Jean Francis, One Spirit Interfaith minister, pre-need funeral planner, author and winner of the ‘Most Significant Contribution to the Understanding of Death’ award at the Good Funerals Awards in Bournemouth 2013, is organising another series of ‘happenings’ in Horsham – her Circle of Life Festival.

Here she tells us why she started The Circle of Life Festival and about some of the events last year.

Firstly, I have to ask, what is a InterFaith Minister ?

In a multi-racial society, such as ours, there are people with widely- differing views. Interfaith ministers meet people of all faiths or none at all, creating sacred ceremonies that are inclusive, loving and harmonious. In this way we bring people together to enjoy, and above all share special moments while celebrating the many milestones of life. It is our job to be the ‘spiritual’ glue (so to speak) in our diverse and multi-cultural society.

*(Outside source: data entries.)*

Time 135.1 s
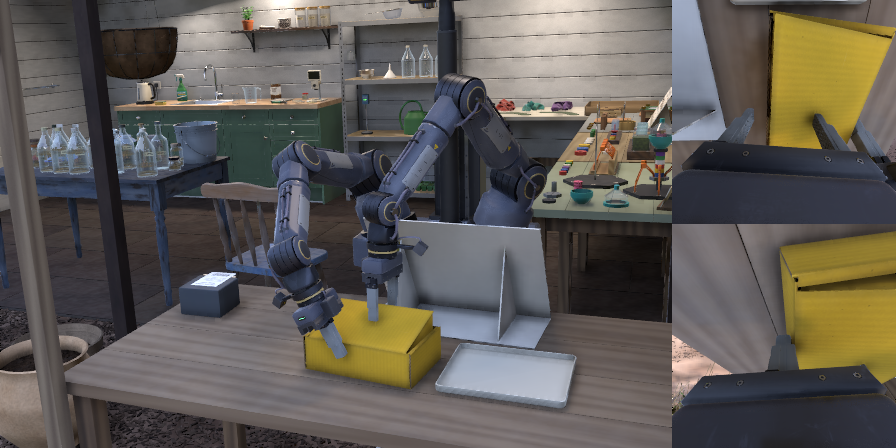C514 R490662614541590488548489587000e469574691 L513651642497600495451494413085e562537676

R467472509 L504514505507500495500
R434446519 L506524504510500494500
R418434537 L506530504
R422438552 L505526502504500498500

I wanted to arrange an event in my hometown, Horsham, to support National Dying Matters Awareness week. However, even my grown- up daughter who has been brought up surrounded by end of life matters in one form or another said, “Mum you can’t say that.”. She was referring to the Dying Matters Week. Remembering that trying to engage the public with Death and Dying is almost impossible, I turned the idea on its head. We would take the work we do as ministers and facilitators to the general public but in gentle disguise, hence the Circle of Life Festival was born.


This was obviously a good decision because synchronicity immediately took charge of events. An e-mail arrived, the phone rang, my imagination was ignited – the programme was already coming together. Later that day I met Jill Shuker, leader of Horsham Healthy Walks at a lunch party. I shared my vision of a Circle of Life Festival which she immediately recognised, so we joined forces.

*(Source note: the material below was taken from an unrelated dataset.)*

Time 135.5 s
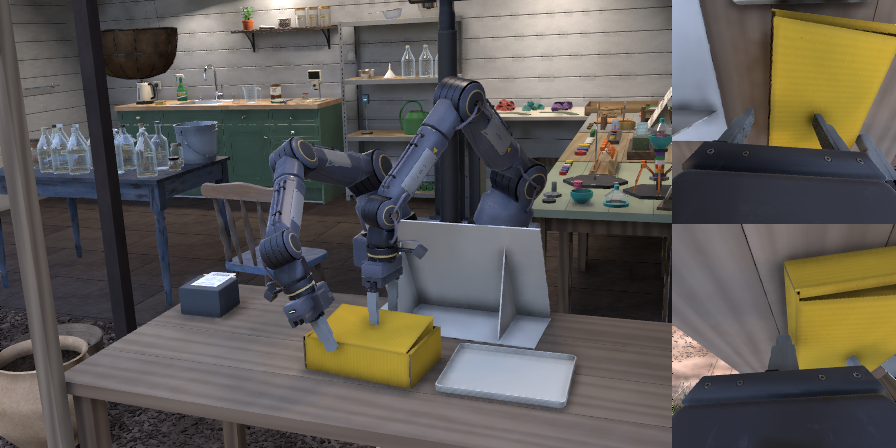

A week-long series of celebratory and sacred events included a variety of highly creative ceremonies and rituals designed as much to inspire and entertain as to heal. Each event included a gentle reminder that birth, life and death are interwoven and that we can’t have one without the other. Such reminders came in different forms, sometimes by candles being lit in memory of those unable to be with us for whatever reason, or by likening the circle of life to the cycle of nature. These special occasions included ritual storytelling, celebrations for pets (both alive and diseased), blessings for children, old and divorced people as well as those who choose to rejoice in many years of marriage. Celebrations around nature featured strongly, particularly as Horsham has an acclaimed programme of healthy walks, which is now into its 15th year, and included many enthusiasts who regularly enjoy active appreciation of the Sussex countryside.

Ceremonies showcased the talents of Interfaith Ministers trained by the One Spirit Foundation: as well as a range of professional experts and celebrants. To link it with Circle of Life Festival,  I introduced each facilitator, speaking about their special talents, their location and the services they offer. I also gave a brief outline about what interfaith Ministers are, and what we do.


The areas we covered included:-

Story telling, with a wealth of tales from around the world, each offering food for thought.

Celebrating the animals in our lives. People gathered in the sunshine with their dogs, their memories and/or their pet’s cremated remains that were scattered as we walked through the ancient and beautiful St Leonard’s Forrest.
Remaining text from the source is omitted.